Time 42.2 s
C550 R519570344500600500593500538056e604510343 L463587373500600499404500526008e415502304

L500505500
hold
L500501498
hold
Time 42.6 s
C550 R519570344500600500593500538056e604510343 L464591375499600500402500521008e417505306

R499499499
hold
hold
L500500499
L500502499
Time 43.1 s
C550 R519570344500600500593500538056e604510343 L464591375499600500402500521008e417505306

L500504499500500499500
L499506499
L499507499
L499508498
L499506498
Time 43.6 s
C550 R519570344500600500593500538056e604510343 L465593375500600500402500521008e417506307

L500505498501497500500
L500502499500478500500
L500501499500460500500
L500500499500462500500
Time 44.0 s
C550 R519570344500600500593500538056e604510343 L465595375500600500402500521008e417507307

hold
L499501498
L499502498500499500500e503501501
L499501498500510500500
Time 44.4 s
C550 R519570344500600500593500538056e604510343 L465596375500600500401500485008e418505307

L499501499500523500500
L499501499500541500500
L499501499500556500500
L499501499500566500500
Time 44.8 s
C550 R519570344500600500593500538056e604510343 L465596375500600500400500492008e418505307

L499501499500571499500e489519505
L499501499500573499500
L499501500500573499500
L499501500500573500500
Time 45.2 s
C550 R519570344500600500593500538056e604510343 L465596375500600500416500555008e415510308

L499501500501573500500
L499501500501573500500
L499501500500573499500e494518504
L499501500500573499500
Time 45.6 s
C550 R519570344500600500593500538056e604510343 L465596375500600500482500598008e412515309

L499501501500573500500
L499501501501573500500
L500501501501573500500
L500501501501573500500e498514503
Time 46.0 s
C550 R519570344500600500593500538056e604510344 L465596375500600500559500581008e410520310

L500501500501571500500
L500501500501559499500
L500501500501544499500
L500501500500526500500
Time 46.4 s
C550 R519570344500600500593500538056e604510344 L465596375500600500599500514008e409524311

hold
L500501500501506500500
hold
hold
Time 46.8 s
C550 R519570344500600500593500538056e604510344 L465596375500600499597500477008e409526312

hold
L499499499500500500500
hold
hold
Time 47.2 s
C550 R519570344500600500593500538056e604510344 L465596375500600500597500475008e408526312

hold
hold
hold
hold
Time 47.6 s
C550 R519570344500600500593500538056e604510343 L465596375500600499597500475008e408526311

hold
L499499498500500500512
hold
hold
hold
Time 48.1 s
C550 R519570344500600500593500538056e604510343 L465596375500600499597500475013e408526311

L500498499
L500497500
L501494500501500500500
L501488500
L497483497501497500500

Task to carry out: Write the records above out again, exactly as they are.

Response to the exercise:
Time 42.2 s
C550 R519570344500600500593500538056e604510343 L463587373500600499404500526008e415502304

L500505500
hold
L500501498
hold
Time 42.6 s
C550 R519570344500600500593500538056e604510343 L464591375499600500402500521008e417505306

R499499499
hold
hold
L500500499
L500502499
Time 43.1 s
C550 R519570344500600500593500538056e604510343 L464591375499600500402500521008e417505306

L500504499500500499500
L499506499
L499507499
L499508498
L499506498
Time 43.6 s
C550 R519570344500600500593500538056e604510343 L465593375500600500402500521008e417506307

L500505498501497500500
L500502499500478500500
L500501499500460500500
L500500499500462500500
Time 44.0 s
C550 R519570344500600500593500538056e604510343 L465595375500600500402500521008e417507307

hold
L499501498
L499502498500499500500e503501501
L499501498500510500500
Time 44.4 s
C550 R519570344500600500593500538056e604510343 L465596375500600500401500485008e418505307

L499501499500523500500
L499501499500541500500
L499501499500556500500
L499501499500566500500
Time 44.8 s
C550 R519570344500600500593500538056e604510343 L465596375500600500400500492008e418505307

L499501499500571499500e489519505
L499501499500573499500
L499501500500573499500
L499501500500573500500
Time 45.2 s
C550 R519570344500600500593500538056e604510343 L465596375500600500416500555008e415510308

L499501500501573500500
L499501500501573500500
L499501500500573499500e494518504
L499501500500573499500
Time 45.6 s
C550 R519570344500600500593500538056e604510343 L465596375500600500482500598008e412515309

L499501501500573500500
L499501501501573500500
L500501501501573500500
L500501501501573500500e498514503
Time 46.0 s
C550 R519570344500600500593500538056e604510344 L465596375500600500559500581008e410520310

L500501500501571500500
L500501500501559499500
L500501500501544499500
L500501500500526500500
Time 46.4 s
C550 R519570344500600500593500538056e604510344 L465596375500600500599500514008e409524311

hold
L500501500501506500500
hold
hold
Time 46.8 s
C550 R519570344500600500593500538056e604510344 L465596375500600499597500477008e409526312

hold
L499499499500500500500
hold
hold
Time 47.2 s
C550 R519570344500600500593500538056e604510344 L465596375500600500597500475008e408526312

hold
hold
hold
hold
Time 47.6 s
C550 R519570344500600500593500538056e604510343 L465596375500600499597500475008e408526311

hold
L499499498500500500512
hold
hold
hold
Time 48.1 s
C550 R519570344500600500593500538056e604510343 L465596375500600499597500475013e408526311

L500498499
L500497500
L501494500501500500500
L501488500
L497483497501497500500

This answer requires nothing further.